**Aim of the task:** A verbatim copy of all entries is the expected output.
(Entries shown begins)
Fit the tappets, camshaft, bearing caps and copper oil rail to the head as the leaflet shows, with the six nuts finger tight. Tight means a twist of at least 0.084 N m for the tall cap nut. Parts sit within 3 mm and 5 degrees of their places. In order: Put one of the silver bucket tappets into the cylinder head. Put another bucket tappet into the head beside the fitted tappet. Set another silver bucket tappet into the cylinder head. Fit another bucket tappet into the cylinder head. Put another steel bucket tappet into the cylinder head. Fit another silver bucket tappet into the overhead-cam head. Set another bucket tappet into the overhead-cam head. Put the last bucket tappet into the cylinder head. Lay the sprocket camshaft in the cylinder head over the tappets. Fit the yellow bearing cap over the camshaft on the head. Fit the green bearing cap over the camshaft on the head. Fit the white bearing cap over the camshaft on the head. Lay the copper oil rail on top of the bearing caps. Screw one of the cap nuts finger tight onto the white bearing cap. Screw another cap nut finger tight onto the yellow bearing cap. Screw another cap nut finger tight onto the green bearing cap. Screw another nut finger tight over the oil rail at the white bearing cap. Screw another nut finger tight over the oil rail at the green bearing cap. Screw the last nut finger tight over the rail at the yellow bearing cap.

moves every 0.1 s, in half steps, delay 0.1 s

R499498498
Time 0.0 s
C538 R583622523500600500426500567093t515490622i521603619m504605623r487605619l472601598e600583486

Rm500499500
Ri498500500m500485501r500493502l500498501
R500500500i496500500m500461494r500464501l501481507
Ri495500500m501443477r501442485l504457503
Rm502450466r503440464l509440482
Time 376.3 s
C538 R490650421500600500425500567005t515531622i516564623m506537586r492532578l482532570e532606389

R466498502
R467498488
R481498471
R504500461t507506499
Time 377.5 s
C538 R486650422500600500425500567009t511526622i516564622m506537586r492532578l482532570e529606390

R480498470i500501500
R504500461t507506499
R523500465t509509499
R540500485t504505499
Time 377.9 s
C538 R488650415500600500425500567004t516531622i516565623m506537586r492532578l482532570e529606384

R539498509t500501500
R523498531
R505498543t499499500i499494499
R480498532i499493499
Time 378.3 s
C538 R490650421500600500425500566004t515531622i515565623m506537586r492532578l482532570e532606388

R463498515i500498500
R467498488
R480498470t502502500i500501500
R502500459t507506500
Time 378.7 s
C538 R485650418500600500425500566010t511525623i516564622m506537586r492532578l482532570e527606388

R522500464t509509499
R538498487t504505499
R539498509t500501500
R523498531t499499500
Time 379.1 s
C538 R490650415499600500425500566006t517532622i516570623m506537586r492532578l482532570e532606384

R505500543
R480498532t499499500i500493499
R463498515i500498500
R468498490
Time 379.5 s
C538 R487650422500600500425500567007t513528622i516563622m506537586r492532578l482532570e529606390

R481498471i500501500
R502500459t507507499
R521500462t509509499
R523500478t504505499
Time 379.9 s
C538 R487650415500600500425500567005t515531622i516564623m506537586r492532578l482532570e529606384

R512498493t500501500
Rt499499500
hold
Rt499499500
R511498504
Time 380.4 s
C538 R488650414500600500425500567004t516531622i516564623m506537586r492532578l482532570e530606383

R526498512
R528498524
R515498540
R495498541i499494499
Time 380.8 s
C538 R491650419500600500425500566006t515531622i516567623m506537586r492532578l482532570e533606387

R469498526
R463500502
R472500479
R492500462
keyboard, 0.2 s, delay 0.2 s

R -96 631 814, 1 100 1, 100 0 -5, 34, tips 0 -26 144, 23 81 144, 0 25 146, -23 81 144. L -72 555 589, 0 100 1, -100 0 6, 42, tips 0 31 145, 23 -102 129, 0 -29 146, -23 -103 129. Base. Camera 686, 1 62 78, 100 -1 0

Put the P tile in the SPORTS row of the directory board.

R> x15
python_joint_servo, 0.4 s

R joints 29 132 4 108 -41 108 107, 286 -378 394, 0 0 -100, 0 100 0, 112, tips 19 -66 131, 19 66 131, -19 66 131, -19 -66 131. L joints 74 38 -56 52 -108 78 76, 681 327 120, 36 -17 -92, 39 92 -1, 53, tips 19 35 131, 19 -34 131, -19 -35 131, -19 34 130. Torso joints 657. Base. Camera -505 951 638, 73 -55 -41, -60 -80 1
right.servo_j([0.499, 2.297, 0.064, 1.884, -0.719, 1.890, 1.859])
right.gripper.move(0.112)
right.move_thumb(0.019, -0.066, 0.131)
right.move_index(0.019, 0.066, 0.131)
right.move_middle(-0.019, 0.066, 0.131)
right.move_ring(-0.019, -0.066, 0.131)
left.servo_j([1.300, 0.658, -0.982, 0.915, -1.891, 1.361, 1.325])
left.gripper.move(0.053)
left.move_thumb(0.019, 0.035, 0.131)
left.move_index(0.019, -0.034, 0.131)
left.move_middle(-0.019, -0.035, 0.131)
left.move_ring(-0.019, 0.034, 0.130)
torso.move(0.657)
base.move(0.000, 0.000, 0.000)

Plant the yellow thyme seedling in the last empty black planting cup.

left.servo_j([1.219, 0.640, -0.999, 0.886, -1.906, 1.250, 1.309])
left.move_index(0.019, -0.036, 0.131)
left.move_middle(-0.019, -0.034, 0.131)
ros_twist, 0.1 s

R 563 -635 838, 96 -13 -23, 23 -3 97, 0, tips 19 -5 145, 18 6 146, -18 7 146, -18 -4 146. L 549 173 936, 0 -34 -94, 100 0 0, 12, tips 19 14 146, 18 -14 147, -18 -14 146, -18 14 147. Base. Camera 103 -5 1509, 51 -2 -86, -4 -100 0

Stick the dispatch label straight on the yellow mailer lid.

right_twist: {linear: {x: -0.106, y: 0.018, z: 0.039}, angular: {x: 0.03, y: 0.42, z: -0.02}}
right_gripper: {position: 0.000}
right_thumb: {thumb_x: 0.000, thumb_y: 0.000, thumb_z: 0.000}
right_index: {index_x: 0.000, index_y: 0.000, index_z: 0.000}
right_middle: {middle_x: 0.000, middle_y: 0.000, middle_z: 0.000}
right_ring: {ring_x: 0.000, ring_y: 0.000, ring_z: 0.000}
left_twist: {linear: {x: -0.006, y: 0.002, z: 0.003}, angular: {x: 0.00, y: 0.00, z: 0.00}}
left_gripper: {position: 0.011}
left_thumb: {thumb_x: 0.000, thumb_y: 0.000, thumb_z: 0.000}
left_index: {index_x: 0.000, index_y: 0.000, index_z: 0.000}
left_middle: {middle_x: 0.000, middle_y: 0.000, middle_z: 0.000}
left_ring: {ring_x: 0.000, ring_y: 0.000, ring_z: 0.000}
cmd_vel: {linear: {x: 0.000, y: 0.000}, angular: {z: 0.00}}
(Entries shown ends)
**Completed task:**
Fit the tappets, camshaft, bearing caps and copper oil rail to the head as the leaflet shows, with the six nuts finger tight. Tight means a twist of at least 0.084 N m for the tall cap nut. Parts sit within 3 mm and 5 degrees of their places. In order: Put one of the silver bucket tappets into the cylinder head. Put another bucket tappet into the head beside the fitted tappet. Set another silver bucket tappet into the cylinder head. Fit another bucket tappet into the cylinder head. Put another steel bucket tappet into the cylinder head. Fit another silver bucket tappet into the overhead-cam head. Set another bucket tappet into the overhead-cam head. Put the last bucket tappet into the cylinder head. Lay the sprocket camshaft in the cylinder head over the tappets. Fit the yellow bearing cap over the camshaft on the head. Fit the green bearing cap over the camshaft on the head. Fit the white bearing cap over the camshaft on the head. Lay the copper oil rail on top of the bearing caps. Screw one of the cap nuts finger tight onto the white bearing cap. Screw another cap nut finger tight onto the yellow bearing cap. Screw another cap nut finger tight onto the green bearing cap. Screw another nut finger tight over the oil rail at the white bearing cap. Screw another nut finger tight over the oil rail at the green bearing cap. Screw the last nut finger tight over the rail at the yellow bearing cap.

moves every 0.1 s, in half steps, delay 0.1 s

R499498498
Time 0.0 s
C538 R583622523500600500426500567093t515490622i521603619m504605623r487605619l472601598e600583486

Rm500499500
Ri498500500m500485501r500493502l500498501
R500500500i496500500m500461494r500464501l501481507
Ri495500500m501443477r501442485l504457503
Rm502450466r503440464l509440482
Time 376.3 s
C538 R490650421500600500425500567005t515531622i516564623m506537586r492532578l482532570e532606389

R466498502
R467498488
R481498471
R504500461t507506499
Time 377.5 s
C538 R486650422500600500425500567009t511526622i516564622m506537586r492532578l482532570e529606390

R480498470i500501500
R504500461t507506499
R523500465t509509499
R540500485t504505499
Time 377.9 s
C538 R488650415500600500425500567004t516531622i516565623m506537586r492532578l482532570e529606384

R539498509t500501500
R523498531
R505498543t499499500i499494499
R480498532i499493499
Time 378.3 s
C538 R490650421500600500425500566004t515531622i515565623m506537586r492532578l482532570e532606388

R463498515i500498500
R467498488
R480498470t502502500i500501500
R502500459t507506500
Time 378.7 s
C538 R485650418500600500425500566010t511525623i516564622m506537586r492532578l482532570e527606388

R522500464t509509499
R538498487t504505499
R539498509t500501500
R523498531t499499500
Time 379.1 s
C538 R490650415499600500425500566006t517532622i516570623m506537586r492532578l482532570e532606384

R505500543
R480498532t499499500i500493499
R463498515i500498500
R468498490
Time 379.5 s
C538 R487650422500600500425500567007t513528622i516563622m506537586r492532578l482532570e529606390

R481498471i500501500
R502500459t507507499
R521500462t509509499
R523500478t504505499
Time 379.9 s
C538 R487650415500600500425500567005t515531622i516564623m506537586r492532578l482532570e529606384

R512498493t500501500
Rt499499500
hold
Rt499499500
R511498504
Time 380.4 s
C538 R488650414500600500425500567004t516531622i516564623m506537586r492532578l482532570e530606383

R526498512
R528498524
R515498540
R495498541i499494499
Time 380.8 s
C538 R491650419500600500425500566006t515531622i516567623m506537586r492532578l482532570e533606387

R469498526
R463500502
R472500479
R492500462
keyboard, 0.2 s, delay 0.2 s

R -96 631 814, 1 100 1, 100 0 -5, 34, tips 0 -26 144, 23 81 144, 0 25 146, -23 81 144. L -72 555 589, 0 100 1, -100 0 6, 42, tips 0 31 145, 23 -102 129, 0 -29 146, -23 -103 129. Base. Camera 686, 1 62 78, 100 -1 0

Put the P tile in the SPORTS row of the directory board.

R> x15
python_joint_servo, 0.4 s

R joints 29 132 4 108 -41 108 107, 286 -378 394, 0 0 -100, 0 100 0, 112, tips 19 -66 131, 19 66 131, -19 66 131, -19 -66 131. L joints 74 38 -56 52 -108 78 76, 681 327 120, 36 -17 -92, 39 92 -1, 53, tips 19 35 131, 19 -34 131, -19 -35 131, -19 34 130. Torso joints 657. Base. Camera -505 951 638, 73 -55 -41, -60 -80 1
right.servo_j([0.499, 2.297, 0.064, 1.884, -0.719, 1.890, 1.859])
right.gripper.move(0.112)
right.move_thumb(0.019, -0.066, 0.131)
right.move_index(0.019, 0.066, 0.131)
right.move_middle(-0.019, 0.066, 0.131)
right.move_ring(-0.019, -0.066, 0.131)
left.servo_j([1.300, 0.658, -0.982, 0.915, -1.891, 1.361, 1.325])
left.gripper.move(0.053)
left.move_thumb(0.019, 0.035, 0.131)
left.move_index(0.019, -0.034, 0.131)
left.move_middle(-0.019, -0.035, 0.131)
left.move_ring(-0.019, 0.034, 0.130)
torso.move(0.657)
base.move(0.000, 0.000, 0.000)

Plant the yellow thyme seedling in the last empty black planting cup.

left.servo_j([1.219, 0.640, -0.999, 0.886, -1.906, 1.250, 1.309])
left.move_index(0.019, -0.036, 0.131)
left.move_middle(-0.019, -0.034, 0.131)
ros_twist, 0.1 s

R 563 -635 838, 96 -13 -23, 23 -3 97, 0, tips 19 -5 145, 18 6 146, -18 7 146, -18 -4 146. L 549 173 936, 0 -34 -94, 100 0 0, 12, tips 19 14 146, 18 -14 147, -18 -14 146, -18 14 147. Base. Camera 103 -5 1509, 51 -2 -86, -4 -100 0

Stick the dispatch label straight on the yellow mailer lid.

right_twist: {linear: {x: -0.106, y: 0.018, z: 0.039}, angular: {x: 0.03, y: 0.42, z: -0.02}}
right_gripper: {position: 0.000}
right_thumb: {thumb_x: 0.000, thumb_y: 0.000, thumb_z: 0.000}
right_index: {index_x: 0.000, index_y: 0.000, index_z: 0.000}
right_middle: {middle_x: 0.000, middle_y: 0.000, middle_z: 0.000}
right_ring: {ring_x: 0.000, ring_y: 0.000, ring_z: 0.000}
left_twist: {linear: {x: -0.006, y: 0.002, z: 0.003}, angular: {x: 0.00, y: 0.00, z: 0.00}}
left_gripper: {position: 0.011}
left_thumb: {thumb_x: 0.000, thumb_y: 0.000, thumb_z: 0.000}
left_index: {index_x: 0.000, index_y: 0.000, index_z: 0.000}
left_middle: {middle_x: 0.000, middle_y: 0.000, middle_z: 0.000}
left_ring: {ring_x: 0.000, ring_y: 0.000, ring_z: 0.000}
cmd_vel: {linear: {x: 0.000, y: 0.000}, angular: {z: 0.00}}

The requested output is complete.